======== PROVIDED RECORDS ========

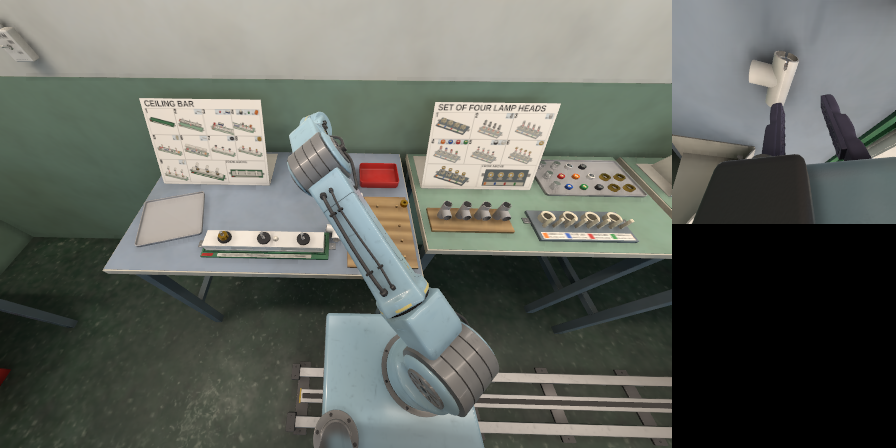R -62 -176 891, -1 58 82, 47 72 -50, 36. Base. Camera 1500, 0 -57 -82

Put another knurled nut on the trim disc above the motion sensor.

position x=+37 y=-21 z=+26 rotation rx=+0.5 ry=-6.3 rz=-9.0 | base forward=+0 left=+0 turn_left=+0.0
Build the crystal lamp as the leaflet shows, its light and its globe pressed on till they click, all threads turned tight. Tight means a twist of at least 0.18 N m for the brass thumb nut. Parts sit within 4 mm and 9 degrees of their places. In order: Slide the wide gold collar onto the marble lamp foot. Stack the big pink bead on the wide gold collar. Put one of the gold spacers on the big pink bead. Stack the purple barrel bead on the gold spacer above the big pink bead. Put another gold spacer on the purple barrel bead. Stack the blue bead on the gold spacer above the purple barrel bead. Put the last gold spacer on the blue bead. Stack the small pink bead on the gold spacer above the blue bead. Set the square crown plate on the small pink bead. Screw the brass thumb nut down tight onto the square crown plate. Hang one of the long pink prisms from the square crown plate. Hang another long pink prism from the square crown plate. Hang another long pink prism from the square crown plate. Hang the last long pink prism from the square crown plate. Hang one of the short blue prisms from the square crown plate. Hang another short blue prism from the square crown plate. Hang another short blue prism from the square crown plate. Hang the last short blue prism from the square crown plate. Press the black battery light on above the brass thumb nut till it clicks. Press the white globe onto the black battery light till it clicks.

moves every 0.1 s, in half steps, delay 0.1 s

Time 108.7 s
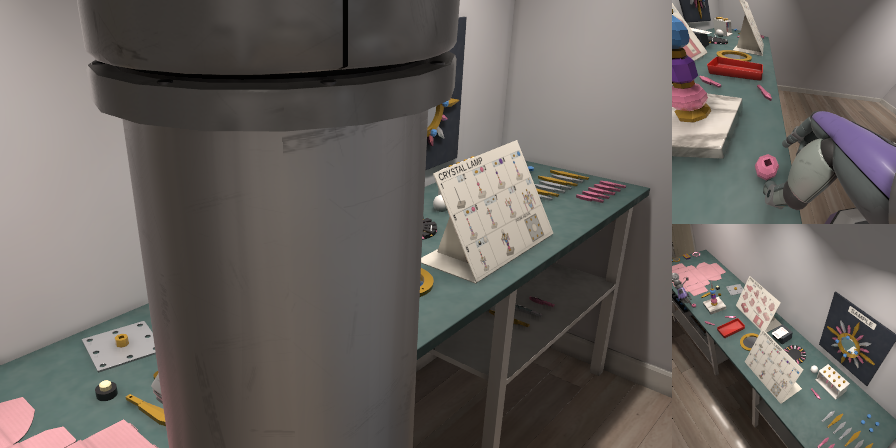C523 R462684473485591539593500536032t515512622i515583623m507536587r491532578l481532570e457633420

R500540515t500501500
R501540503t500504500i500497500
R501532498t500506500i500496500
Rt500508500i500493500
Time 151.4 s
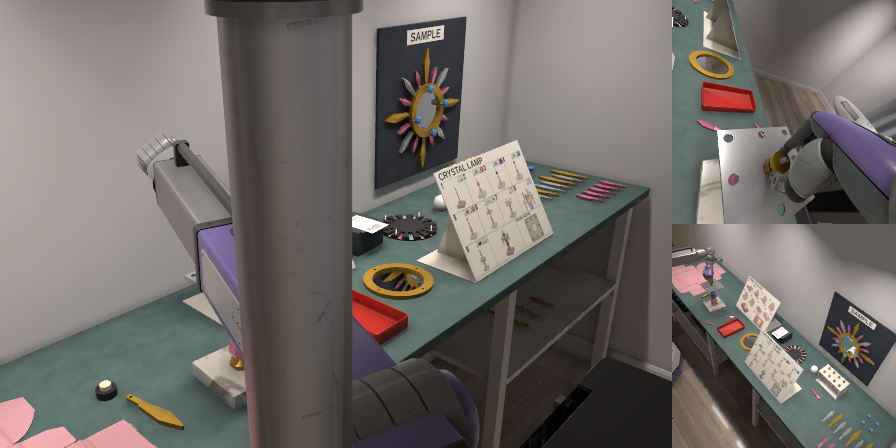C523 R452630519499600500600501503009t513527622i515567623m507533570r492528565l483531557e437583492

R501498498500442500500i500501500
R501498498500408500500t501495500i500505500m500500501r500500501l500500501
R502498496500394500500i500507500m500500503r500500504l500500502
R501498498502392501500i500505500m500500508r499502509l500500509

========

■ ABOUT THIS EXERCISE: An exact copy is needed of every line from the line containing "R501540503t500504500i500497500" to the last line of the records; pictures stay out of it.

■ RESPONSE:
R501540503t500504500i500497500
R501532498t500506500i500496500
Rt500508500i500493500
Time 151.4 s
C523 R452630519499600500600501503009t513527622i515567623m507533570r492528565l483531557e437583492

R501498498500442500500i500501500
R501498498500408500500t501495500i500505500m500500501r500500501l500500501
R502498496500394500500i500507500m500500503r500500504l500500502
R501498498502392501500i500505500m500500508r499502509l500500509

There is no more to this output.